The death was confirmed in a statement from the Franz Museum in Burgdorf, Switzerland, which holds a large collection of his work. Gertsch is survived by his wife Maria Mir and five children.
For more than 50 years, Gertsch has devised techniques for painting and printmaking, capturing not only the likeness of his subjects, but their essence in breathtaking detail. His early scrupulous landscape gave way to a sociological study of the fringes of Swiss society: punks, performers and gender nonconformists. His High His Contrast His palette gave a spotlight effect like a Polaroid flash. These tableaus (or “portraits of situations”) have a crowded and dynamic nature that gives the impression of remembrance rather than remembrance.

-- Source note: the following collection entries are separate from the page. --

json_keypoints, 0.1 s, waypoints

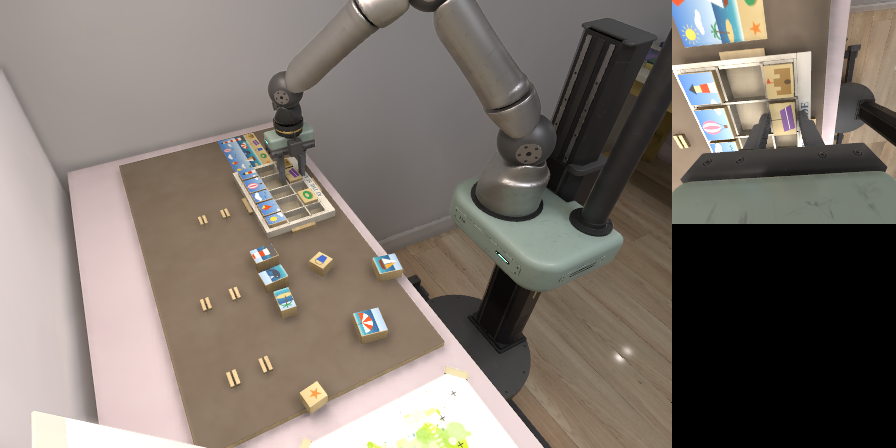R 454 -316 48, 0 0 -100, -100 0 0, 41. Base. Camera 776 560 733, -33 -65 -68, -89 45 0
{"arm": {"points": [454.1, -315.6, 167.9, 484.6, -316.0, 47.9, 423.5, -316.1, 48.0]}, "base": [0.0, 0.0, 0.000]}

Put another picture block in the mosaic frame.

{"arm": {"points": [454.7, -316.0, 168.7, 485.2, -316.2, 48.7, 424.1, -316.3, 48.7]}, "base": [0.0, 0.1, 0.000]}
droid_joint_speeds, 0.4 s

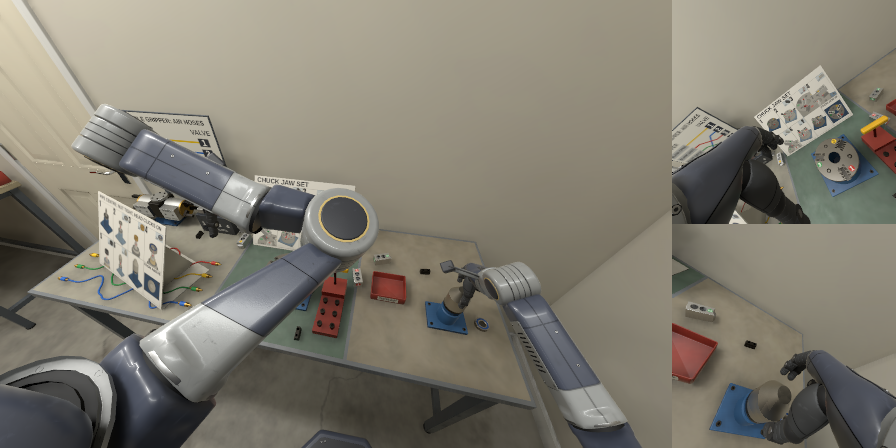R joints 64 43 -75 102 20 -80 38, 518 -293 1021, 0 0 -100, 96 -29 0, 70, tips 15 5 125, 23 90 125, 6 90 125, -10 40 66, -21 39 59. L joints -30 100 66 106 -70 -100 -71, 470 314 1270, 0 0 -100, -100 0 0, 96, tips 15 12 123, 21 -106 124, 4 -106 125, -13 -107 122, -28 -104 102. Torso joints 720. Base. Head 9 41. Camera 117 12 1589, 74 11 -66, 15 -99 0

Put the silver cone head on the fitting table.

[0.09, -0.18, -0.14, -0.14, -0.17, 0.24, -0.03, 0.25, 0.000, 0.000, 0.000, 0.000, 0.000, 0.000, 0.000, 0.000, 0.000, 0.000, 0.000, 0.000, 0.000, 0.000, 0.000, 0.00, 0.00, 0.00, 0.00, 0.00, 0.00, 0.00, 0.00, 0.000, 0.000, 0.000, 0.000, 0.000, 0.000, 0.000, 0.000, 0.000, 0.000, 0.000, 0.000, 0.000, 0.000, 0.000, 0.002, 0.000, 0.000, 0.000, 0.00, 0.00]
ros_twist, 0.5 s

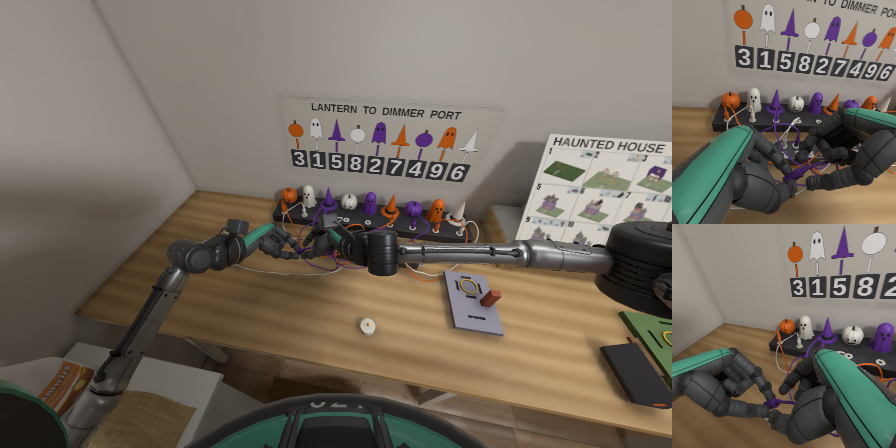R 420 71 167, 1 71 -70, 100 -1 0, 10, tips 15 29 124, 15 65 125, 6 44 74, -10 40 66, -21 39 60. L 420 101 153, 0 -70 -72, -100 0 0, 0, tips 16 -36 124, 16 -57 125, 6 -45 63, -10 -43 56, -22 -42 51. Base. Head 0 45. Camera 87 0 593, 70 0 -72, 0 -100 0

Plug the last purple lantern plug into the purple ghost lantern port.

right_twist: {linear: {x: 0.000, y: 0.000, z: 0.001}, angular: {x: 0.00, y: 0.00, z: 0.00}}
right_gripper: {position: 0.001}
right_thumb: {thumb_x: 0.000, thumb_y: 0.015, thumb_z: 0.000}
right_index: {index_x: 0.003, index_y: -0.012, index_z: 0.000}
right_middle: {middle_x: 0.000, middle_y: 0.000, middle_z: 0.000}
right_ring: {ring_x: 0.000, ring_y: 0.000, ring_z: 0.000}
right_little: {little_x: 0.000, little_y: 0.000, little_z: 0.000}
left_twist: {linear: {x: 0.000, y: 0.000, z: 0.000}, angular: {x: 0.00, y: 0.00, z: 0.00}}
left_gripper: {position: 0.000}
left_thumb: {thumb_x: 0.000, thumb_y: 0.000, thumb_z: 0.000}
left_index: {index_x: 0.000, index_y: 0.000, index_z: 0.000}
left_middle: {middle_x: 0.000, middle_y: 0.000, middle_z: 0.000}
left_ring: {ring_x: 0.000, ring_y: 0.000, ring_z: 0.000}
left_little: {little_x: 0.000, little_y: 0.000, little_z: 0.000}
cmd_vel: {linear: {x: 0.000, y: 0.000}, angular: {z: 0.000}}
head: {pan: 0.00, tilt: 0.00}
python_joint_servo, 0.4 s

“It was like watching the past reconstructed as a parallel present through photographs magnified to gigantic scale and the almost hallucinatory precision of neon-like colors,” said the Geneva-based artist. , Mai-Thu Perret writes: 2004 essay About Frieze’s Gertsch.
His most famous work is a series of five paintings of influential rocker Patti Smith. He was fascinated by Robert Mapplethorpe’s photograph of Smith, from the cover of his 1974 debut album Horses, staring coolly in a crisp white button-down. Inviting her to pose in her studio, mocking the cameras, fiddling with amplifiers, and perpetually portraying her as she sat down and reached out to grab the trail of her thoughts. He had come to see her perform the previous year and filmed the show with her camera, flashing which had plagued Smith. She crumpled up a piece of paper and threw it at him from the stage – another moment he recreated on canvas.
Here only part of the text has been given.